Hari Senin selalu jadi momok bagi kebanyakan orang, terutama di kalangan orang kerja. Hari Senin selalu identik dengan hari yang paling sibuk dan hari yang paling melelahkan. Hari Senin selalu dijadikan kambing hitam bagi sebagian besar orang, alasannya sepele  : Hari Senin adalah hari pertama dimana kita melakukan rutinitas kita kembali setelah kurang lebih dua hari kita melonggarkan otot-otot kita yang tegang  buat ngeladenin kerjaan, rutinitas, dan aktivitas kita yang ga ada habisnya. Ya, weekend yang berjumlah dua hari tersebut bisa kita akui selalu berlalu begitu saja dengan cepatnya, dan ketika kita sadar kalau weeend udah berakhir dan kita harus mengencangkan lagi seluruh otot bahkan urat-urat kita untuk ngeladenin lagi semua rutinitas itu selama 5 hari ke depan tanpa tersadar kita mengumpatnya “I Hate Monday”.
***
Dua hari yang lalu, Hari Minggu, merupakan salah satu hari yang paling bersejarah dalam hidup gue selain hari kelahiran gue sendiri. Mungkin kedengarannya cupu, tapi hari itu gue memutuskan untuk menyatakan perasaan ke cewe yang selama ini gue taksir. Kalau gue inget-inget lagi, mungkin udah sekitar 3 bulan ini gue PDKT sama dia, ya mungkin bagi orang lain 3 bulan itu merupakan waktu yang terlalu lama untuk sebuah pendekatan, tapi bagi gue that was a short time.
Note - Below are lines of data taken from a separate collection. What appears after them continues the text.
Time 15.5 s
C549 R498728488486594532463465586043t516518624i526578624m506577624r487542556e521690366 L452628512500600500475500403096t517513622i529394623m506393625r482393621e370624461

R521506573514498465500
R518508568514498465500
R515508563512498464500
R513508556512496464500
Gue adalah tipe orang pemikir, dan kekurangan dari orang pemikir adalah dia harus memikirkan semua kemungkinan-kemungkinan yang terjadi dan peristiwa-peristiwa apa yang akan terjadi sebelum ia mulai melakukan suatu pekerjaan. Mungkin kedengarannya keren seperti orang yang penuh dengan strategi dan perhitungan, tapi pada kenyataannya tidak semua kasus bahkan kejadian dapat ditangani dengan berpikir matang-matang dahulu. Bayangkan ketika seorang masinis yang lagi menjalankan lokomotif dengan kecepatan penuh terus tiba-tiba dia ngeliat di depannya ada orang dan seketika itu juga dia harus segera mengambil keputusan: Mau mengorbankan nyawa satu orang atau mau mengorbankan nyawa semua penumpangnya dengan menarik rem dengan risiko lokomotif dan gerbong-gerbongnya bakal terjungkal; Atau kalau lo tiba-tiba ditodong sama orang dan pisau lipat udah di depan perut lo, seketika itu juga lo harus mengambil sebuah keputusan yang spontan: Mau ngeluarin jurus pamungkasnya Jackie Chan buat ngelawan tu penjahat ato lepas sandal jepit lalu ambil langkah seribu sampai dapet pertolongan. Mungkin kalo lo kelamaan mikir, lo bakal ditemukan tergeletak di jalanan cuma pake kolor, kedinginan, sambil nangis bombay lalu masuk koran lampu merah halaman pertama.Kadang kita harus berpikir dan mengambil keputusan secara cepat sekalipun kita tau ada yang harus dikorbankan dalam keputusan kita itu, dan satu hal yang baru gue sadar setelah kejadian hari itu: Gue terlalu lama berpikir.
***
Minggu siang dengan air hujan yang turun rintik-rintik memang merupakan suasana yang paling pas buat lo bermalas-malasan apalagi buat gue mahasiswa tingkat akhir yang jadwal kuliahnya udah ga sepadat otot Agung Hercules, tapi buat gue hari itu adalah hari gue untuk mengarahkan kapal hati gue untuk berlabuh di hatinya. Siang itu sekitar pukul 2 gue udah janji sama temen-temen gue mau olahraga archery di daerah lembang. Ini pertama kalinya gue archery dan gue udah mengkhayal gue bakal kelihatan keren banget kalo jago archery. Gue udah ngebayangin kalo udah jago nanti mungkin gue bisa kayak Hawkeye dari Avengers atau Legolas dari Lord of the Ring, soalnya kalo ngeliat mereka ngeluncurin panahnya seperti ga butuh keahlian khusus, tinggal tarik busur terus panahnya meluncur dengan gampangnya. Begitu nyampe di tempat archery, gue baru menyadari satu hal: Ekspektasi gue terlalu tinggi untuk sebuah tempat olahraga bernama archery. Tempatnya ternyata cukup kecil dengan bermodalkan sebuah pendopo dan sepetak lapangan rumput yang panjangnya kurang lebih 30 meter untuk menaruh sasaran tembak dan tidak lupa banyak bus parkir disana. Lebih mirip terminal bus yang punya fasilitas mini archery daripada disebut tempat olahraga. Semuanya excited buat nyoba tapi engga dengan gue, meskipun gue penasaran dengan olahraga yang satu ini, saat itu gue punya beban pikiran yang lain “After this, i must do my own archery”, alhasil tampang gue datar abis pas main panahan, meskipun gue berusaha bikin sikap gue sedikit heboh tapi menurut gue, gue lah orang yang paling ga menikmati permainan itu.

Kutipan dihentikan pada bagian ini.